Friday, July 27, 2012

I had a very humbling experience this week. my husband and i ran the des news 10k. i was super pumped because i ran this once in high school and got second, but couldn't accept the $500 prize money because i was planning on running in college. so i swore to myself that i would run it when i graduated and makes some money. but then i got lazy, and didn't train very much, and never did speed work, and had too much fun during the summer.... so i started out in the front of the race... trying to stay in the top 3, but i got tired really quickly. my husband tried to "help" by pushing on my back and yelling at me to "catch up with those girls." i slapped his hand away and told him "NO, I DON'T CARE ANYMORE!!! I DON'T CARE!!" he tried everything to motivate me in that race, he tried to make me angry, he tried being nice. none of it worked because it wasn't worth it to me anymore. i took off with one of my friends as she passed me and tried to stay with her, but after about a mile i stopped on a street corner and stood their until my husband caught up to me. he had been sick all week and i just felt like rather than running in my own pain and being miserable and hating my life, maybe we could run together and make it fun (running for fun is a whole new concept to me btw). so i waited for him and he caught up and was SO mad at me. i think he was mostly mad at me for giving up. everyone that i knew in that race passed me. EVERYONE: every high schooler i knew, every 45 year old mom, all of my old teammates. it was a humbling experience for sure. i know it sounds so so so dumb to people that it matters so much to me what other people think, but it does.

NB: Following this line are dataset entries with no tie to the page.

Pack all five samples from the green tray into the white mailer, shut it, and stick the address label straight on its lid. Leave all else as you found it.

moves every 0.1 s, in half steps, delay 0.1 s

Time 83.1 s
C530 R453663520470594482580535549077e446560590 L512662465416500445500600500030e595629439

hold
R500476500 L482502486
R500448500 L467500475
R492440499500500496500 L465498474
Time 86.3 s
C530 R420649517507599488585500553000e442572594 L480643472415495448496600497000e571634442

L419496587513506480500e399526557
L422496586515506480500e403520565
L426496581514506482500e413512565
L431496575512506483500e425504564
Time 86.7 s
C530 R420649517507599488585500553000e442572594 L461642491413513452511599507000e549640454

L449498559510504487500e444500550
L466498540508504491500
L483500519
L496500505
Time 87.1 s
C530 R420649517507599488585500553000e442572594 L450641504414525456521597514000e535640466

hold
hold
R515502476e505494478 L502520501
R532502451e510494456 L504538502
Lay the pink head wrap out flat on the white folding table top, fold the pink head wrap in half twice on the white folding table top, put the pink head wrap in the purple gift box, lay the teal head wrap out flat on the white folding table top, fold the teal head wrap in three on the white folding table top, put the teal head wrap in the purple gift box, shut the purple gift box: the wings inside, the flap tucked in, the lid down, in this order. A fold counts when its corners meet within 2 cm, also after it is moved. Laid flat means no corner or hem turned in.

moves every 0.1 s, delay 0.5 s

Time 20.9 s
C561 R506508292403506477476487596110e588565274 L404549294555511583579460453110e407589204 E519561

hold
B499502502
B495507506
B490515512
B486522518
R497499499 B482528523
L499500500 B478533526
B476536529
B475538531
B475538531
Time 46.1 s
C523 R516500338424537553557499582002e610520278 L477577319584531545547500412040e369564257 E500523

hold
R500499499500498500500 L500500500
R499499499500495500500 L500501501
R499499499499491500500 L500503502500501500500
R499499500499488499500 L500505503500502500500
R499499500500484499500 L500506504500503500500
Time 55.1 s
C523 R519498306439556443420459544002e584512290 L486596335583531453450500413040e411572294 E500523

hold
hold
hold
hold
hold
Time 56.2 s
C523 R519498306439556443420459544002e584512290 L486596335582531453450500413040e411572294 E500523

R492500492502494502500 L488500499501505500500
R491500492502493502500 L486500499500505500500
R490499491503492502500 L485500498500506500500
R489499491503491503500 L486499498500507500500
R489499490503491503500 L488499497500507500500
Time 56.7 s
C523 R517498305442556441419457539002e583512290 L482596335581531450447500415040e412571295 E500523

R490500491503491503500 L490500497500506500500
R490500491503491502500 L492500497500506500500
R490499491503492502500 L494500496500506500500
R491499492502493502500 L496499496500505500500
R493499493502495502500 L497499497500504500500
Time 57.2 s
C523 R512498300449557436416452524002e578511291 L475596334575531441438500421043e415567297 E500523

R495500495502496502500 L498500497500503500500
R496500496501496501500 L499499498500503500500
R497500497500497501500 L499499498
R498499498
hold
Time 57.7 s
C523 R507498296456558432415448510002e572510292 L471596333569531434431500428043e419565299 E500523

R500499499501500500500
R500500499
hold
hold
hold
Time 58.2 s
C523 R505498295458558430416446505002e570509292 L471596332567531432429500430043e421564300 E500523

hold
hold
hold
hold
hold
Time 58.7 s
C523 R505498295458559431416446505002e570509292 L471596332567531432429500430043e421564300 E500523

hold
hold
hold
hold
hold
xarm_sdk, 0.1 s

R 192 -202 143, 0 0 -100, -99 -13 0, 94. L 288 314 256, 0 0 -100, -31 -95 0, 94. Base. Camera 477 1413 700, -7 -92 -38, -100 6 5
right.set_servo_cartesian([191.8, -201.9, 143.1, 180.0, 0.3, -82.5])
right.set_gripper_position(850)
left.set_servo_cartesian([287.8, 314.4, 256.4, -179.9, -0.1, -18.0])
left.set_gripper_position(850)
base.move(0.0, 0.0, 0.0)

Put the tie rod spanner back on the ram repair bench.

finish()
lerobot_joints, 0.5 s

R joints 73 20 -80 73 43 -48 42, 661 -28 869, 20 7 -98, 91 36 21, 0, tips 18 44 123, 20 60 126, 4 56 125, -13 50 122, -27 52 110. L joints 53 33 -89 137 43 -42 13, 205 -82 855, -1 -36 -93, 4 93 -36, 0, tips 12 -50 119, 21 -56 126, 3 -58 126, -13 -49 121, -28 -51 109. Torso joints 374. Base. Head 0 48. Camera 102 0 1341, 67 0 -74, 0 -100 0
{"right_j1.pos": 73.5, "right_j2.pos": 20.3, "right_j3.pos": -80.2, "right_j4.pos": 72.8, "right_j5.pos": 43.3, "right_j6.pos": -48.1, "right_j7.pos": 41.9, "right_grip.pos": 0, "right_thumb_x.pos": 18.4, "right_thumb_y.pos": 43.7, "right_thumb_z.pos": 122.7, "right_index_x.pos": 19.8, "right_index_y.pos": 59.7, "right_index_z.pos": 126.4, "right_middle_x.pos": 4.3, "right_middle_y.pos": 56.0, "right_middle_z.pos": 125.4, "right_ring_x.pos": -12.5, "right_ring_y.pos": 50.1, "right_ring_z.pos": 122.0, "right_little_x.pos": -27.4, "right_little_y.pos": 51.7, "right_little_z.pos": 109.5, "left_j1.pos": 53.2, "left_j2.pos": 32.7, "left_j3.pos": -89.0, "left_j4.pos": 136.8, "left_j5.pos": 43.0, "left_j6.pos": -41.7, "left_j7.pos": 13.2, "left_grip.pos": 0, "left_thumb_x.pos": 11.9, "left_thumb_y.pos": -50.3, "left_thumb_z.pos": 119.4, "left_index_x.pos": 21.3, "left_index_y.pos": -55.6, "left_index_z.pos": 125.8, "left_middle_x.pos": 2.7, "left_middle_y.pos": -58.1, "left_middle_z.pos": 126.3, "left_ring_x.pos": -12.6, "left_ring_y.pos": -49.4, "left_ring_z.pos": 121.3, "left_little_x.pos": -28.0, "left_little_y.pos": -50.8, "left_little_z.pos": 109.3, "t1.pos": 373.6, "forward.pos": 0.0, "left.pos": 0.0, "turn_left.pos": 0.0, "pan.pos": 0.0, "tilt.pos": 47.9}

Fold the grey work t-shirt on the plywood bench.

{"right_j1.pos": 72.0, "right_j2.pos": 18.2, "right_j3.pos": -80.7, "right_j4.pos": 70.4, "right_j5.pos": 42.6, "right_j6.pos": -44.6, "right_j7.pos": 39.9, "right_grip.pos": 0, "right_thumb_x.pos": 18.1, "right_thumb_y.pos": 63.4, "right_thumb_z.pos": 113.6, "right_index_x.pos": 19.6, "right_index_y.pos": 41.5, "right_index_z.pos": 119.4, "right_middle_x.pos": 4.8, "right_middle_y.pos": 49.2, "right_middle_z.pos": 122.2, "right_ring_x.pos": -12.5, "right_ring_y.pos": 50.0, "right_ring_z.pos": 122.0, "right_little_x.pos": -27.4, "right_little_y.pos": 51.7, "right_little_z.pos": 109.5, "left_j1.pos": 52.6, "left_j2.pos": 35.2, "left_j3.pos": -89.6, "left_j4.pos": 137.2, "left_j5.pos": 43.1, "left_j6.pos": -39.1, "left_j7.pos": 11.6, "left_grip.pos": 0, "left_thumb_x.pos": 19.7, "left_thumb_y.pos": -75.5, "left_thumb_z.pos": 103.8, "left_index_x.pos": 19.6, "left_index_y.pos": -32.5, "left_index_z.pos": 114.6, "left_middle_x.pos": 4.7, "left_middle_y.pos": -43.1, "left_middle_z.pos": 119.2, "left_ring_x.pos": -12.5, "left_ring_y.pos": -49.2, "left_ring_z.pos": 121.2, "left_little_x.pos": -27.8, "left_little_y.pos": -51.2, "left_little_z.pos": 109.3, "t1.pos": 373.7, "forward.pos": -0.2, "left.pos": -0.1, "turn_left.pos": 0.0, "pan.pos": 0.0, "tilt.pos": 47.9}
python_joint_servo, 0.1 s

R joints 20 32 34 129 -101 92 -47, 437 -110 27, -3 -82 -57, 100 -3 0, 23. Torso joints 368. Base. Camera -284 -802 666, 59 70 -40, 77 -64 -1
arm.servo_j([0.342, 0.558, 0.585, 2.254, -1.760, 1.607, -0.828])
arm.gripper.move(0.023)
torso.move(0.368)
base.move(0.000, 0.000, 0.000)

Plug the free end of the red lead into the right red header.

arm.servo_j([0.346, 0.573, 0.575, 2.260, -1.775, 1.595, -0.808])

i want to run for fun. i want to run to stay in shape and to love it. i don't want to hate every step that i run and just count down the minutes till that's over. i don't know how to have fun with it anymore because it was always such a competition to me. i just wanted to win and winning was the most fun part. but now it doesn't matter and no one cares. and honestly i think it's just time for me to hang up the track spikes and enter a new chapter in my life. how can i find a healthy balance with something that i completely identified with before? i'm working on it.